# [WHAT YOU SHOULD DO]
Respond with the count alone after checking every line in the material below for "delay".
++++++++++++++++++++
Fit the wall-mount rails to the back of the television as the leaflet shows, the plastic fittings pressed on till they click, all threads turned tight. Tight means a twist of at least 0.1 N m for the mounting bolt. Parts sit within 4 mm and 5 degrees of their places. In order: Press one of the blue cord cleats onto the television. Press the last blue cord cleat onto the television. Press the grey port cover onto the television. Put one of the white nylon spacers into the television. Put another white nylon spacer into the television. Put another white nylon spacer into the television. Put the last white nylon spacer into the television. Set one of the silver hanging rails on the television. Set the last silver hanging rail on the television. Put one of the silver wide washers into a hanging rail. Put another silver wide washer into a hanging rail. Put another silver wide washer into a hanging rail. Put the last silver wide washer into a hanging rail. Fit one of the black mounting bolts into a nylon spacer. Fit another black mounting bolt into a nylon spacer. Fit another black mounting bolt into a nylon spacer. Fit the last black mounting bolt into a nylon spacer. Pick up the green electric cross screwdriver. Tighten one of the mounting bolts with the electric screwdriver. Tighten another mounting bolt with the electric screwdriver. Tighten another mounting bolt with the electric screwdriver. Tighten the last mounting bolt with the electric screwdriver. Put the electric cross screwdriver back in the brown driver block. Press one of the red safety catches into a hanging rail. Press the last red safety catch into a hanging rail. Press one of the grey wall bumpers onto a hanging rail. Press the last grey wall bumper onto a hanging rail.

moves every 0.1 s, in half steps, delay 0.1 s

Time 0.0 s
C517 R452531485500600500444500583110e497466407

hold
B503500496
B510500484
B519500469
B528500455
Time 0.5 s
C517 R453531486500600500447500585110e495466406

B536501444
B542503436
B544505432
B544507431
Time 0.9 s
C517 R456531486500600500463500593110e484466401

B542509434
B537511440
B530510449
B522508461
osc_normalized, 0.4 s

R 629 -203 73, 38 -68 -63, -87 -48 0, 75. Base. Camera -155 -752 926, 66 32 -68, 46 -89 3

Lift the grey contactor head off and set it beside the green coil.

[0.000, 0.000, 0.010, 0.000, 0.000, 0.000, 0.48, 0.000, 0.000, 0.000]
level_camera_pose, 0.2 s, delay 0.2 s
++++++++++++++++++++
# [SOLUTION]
2